A Wager on Employability

I always hear that I should feel sorry for homeless people and that I should be compelled to help them out.  To this, I do not necessarily disagree with the concept but with how the concept might be applied.  For instance, one way to help might be to volunteer at a soup kitchen or to donate food to a local food bank.  A totally different way to help might be to pass a law requiring everyone to give "equally".  Hmmm.....

What if the unemployed individual does not want to be employed or if the homeless person does not want to have a home, and how can we tell the difference between the individual who wants no responsibility and the one who needs help to get back on his or her feet?  If someone wants no help at all, then how can the help you provide actually result in the end product that you desire?  Said differently, if a person likes to be unattached to a home or a job and if you enable that person to accept a check every week or month with the expectation that the person will get a home or a job at some point in the future, then what expectation have you set, and is it really attainable?

I wager a bet that I could make a final success out of any homeless or unemployed individual in the country as long as they meet two criteria.  First, they have to be willing to take any job and hold it until they reach retirement age, no matter how petty, insignificant, and boring the job might be.  Second, they have to have a clean criminal record with no moral turpitude.  Find me someone like this without a home and a job, and I guarantee they will not be lacking for long.  To the rest, let them be held accountable for their choices.  Is it my responsibility to ensure that drug addicts, felons, and all out irresponsible people can eat at my expense?

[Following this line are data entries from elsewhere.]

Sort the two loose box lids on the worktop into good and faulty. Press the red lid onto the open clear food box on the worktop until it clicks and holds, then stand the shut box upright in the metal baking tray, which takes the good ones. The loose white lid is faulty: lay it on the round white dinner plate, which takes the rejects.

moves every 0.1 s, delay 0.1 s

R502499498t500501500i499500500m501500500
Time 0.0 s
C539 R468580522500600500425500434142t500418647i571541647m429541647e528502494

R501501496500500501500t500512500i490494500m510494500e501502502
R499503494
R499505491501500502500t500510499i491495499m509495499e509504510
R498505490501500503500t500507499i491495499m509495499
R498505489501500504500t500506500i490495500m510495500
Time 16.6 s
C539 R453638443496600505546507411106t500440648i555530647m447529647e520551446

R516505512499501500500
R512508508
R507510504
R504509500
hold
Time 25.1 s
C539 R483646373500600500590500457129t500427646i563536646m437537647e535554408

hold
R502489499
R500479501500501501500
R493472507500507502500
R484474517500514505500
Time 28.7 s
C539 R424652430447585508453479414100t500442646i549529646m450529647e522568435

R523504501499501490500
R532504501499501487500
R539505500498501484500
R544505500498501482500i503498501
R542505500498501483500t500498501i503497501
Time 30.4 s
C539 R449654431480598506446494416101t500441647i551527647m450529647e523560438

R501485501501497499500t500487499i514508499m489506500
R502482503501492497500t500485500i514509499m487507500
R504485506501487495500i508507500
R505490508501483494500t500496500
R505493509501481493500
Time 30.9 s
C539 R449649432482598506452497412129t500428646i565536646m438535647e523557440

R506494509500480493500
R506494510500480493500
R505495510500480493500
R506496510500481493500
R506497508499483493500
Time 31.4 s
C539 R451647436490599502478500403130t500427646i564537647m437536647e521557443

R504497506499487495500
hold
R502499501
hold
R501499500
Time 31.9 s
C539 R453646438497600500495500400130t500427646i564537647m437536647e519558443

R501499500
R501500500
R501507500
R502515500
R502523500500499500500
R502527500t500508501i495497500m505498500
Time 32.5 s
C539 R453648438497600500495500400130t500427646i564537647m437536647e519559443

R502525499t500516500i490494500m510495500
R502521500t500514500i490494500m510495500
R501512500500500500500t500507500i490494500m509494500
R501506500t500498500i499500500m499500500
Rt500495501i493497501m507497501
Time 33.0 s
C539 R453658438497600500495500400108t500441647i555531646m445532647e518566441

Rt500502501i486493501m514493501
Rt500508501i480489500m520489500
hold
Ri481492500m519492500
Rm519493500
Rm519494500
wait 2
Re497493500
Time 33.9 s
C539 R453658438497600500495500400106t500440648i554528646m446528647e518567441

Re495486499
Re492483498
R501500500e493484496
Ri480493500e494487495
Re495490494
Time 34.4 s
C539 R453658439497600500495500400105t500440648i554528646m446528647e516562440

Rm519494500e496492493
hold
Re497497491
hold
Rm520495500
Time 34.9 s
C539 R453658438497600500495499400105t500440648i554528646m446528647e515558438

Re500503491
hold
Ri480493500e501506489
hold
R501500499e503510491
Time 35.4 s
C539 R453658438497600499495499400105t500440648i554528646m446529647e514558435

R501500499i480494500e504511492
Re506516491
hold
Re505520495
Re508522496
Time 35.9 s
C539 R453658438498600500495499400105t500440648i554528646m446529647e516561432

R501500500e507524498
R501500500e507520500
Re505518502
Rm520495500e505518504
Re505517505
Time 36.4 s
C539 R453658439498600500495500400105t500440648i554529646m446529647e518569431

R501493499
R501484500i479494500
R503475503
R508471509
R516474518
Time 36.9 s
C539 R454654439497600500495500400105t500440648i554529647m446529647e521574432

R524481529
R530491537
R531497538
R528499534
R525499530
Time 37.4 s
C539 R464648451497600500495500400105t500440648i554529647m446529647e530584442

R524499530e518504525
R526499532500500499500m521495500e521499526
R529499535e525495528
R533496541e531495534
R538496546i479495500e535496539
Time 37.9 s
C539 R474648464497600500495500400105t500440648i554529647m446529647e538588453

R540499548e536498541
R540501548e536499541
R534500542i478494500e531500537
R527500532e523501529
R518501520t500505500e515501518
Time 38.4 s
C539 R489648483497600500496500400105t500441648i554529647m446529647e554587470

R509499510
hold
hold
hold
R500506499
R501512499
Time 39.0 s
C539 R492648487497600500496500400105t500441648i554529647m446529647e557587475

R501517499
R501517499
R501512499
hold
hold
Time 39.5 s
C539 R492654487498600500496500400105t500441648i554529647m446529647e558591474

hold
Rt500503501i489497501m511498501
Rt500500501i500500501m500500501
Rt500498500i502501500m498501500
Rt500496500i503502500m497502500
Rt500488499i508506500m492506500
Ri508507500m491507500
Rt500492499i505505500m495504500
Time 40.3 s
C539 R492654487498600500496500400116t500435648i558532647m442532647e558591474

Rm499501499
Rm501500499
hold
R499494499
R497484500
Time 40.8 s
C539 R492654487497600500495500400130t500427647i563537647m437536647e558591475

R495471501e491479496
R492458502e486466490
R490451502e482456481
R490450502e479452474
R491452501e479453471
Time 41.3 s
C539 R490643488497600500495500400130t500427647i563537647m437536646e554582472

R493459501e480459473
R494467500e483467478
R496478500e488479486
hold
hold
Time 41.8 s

I do believe that certain people ought to be assisted who are altogether unemployable by no fault of their own; however, how this assistance might be distributed is up for debate.  People with physical disabilities so severe that they cannot achieve employment ought to have choices, and by physical disabilities I mean blind, deaf, paralyzed, amputees, brain damaged, those with Downs Syndrome, etc.  Also in this group are those with mental illness so severe that they cannot even think straight, but they have to be bonified and verifiable.  It is for those without choices to whom real assistance should be given for they are the ones who are truly helpless.  Show me a system that supports only those incapable of helping themselves, and I can stand behind it.